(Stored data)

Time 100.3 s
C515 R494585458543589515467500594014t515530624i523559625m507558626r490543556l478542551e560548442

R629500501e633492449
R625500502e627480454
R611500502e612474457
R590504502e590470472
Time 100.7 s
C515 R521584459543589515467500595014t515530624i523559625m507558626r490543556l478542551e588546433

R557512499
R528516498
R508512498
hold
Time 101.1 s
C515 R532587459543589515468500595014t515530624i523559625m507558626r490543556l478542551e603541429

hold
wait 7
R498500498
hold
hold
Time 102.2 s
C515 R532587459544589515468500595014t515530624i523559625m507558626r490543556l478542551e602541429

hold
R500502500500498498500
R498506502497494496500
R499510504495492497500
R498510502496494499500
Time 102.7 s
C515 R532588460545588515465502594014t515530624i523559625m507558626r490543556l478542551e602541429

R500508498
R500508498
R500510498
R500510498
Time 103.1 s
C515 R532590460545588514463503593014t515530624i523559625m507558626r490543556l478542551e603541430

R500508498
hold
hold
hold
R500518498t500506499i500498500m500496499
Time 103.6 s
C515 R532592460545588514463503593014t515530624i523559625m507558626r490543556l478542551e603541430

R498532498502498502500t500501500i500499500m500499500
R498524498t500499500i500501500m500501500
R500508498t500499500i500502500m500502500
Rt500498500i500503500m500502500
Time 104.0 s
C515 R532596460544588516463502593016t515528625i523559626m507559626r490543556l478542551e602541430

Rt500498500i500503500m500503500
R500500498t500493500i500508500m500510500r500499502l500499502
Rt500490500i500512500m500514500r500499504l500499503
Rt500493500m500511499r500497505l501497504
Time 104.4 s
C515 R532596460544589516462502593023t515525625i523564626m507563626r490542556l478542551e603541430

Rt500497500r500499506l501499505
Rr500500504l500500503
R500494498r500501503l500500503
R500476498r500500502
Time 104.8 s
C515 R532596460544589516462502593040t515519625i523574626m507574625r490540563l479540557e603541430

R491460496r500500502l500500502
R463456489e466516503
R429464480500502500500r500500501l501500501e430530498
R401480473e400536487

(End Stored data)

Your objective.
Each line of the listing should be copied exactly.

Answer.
Time 100.3 s
C515 R494585458543589515467500594014t515530624i523559625m507558626r490543556l478542551e560548442

R629500501e633492449
R625500502e627480454
R611500502e612474457
R590504502e590470472
Time 100.7 s
C515 R521584459543589515467500595014t515530624i523559625m507558626r490543556l478542551e588546433

R557512499
R528516498
R508512498
hold
Time 101.1 s
C515 R532587459543589515468500595014t515530624i523559625m507558626r490543556l478542551e603541429

hold
wait 7
R498500498
hold
hold
Time 102.2 s
C515 R532587459544589515468500595014t515530624i523559625m507558626r490543556l478542551e602541429

hold
R500502500500498498500
R498506502497494496500
R499510504495492497500
R498510502496494499500
Time 102.7 s
C515 R532588460545588515465502594014t515530624i523559625m507558626r490543556l478542551e602541429

R500508498
R500508498
R500510498
R500510498
Time 103.1 s
C515 R532590460545588514463503593014t515530624i523559625m507558626r490543556l478542551e603541430

R500508498
hold
hold
hold
R500518498t500506499i500498500m500496499
Time 103.6 s
C515 R532592460545588514463503593014t515530624i523559625m507558626r490543556l478542551e603541430

R498532498502498502500t500501500i500499500m500499500
R498524498t500499500i500501500m500501500
R500508498t500499500i500502500m500502500
Rt500498500i500503500m500502500
Time 104.0 s
C515 R532596460544588516463502593016t515528625i523559626m507559626r490543556l478542551e602541430

Rt500498500i500503500m500503500
R500500498t500493500i500508500m500510500r500499502l500499502
Rt500490500i500512500m500514500r500499504l500499503
Rt500493500m500511499r500497505l501497504
Time 104.4 s
C515 R532596460544589516462502593023t515525625i523564626m507563626r490542556l478542551e603541430

Rt500497500r500499506l501499505
Rr500500504l500500503
R500494498r500501503l500500503
R500476498r500500502
Time 104.8 s
C515 R532596460544589516462502593040t515519625i523574626m507574625r490540563l479540557e603541430

R491460496r500500502l500500502
R463456489e466516503
R429464480500502500500r500500501l501500501e430530498
R401480473e400536487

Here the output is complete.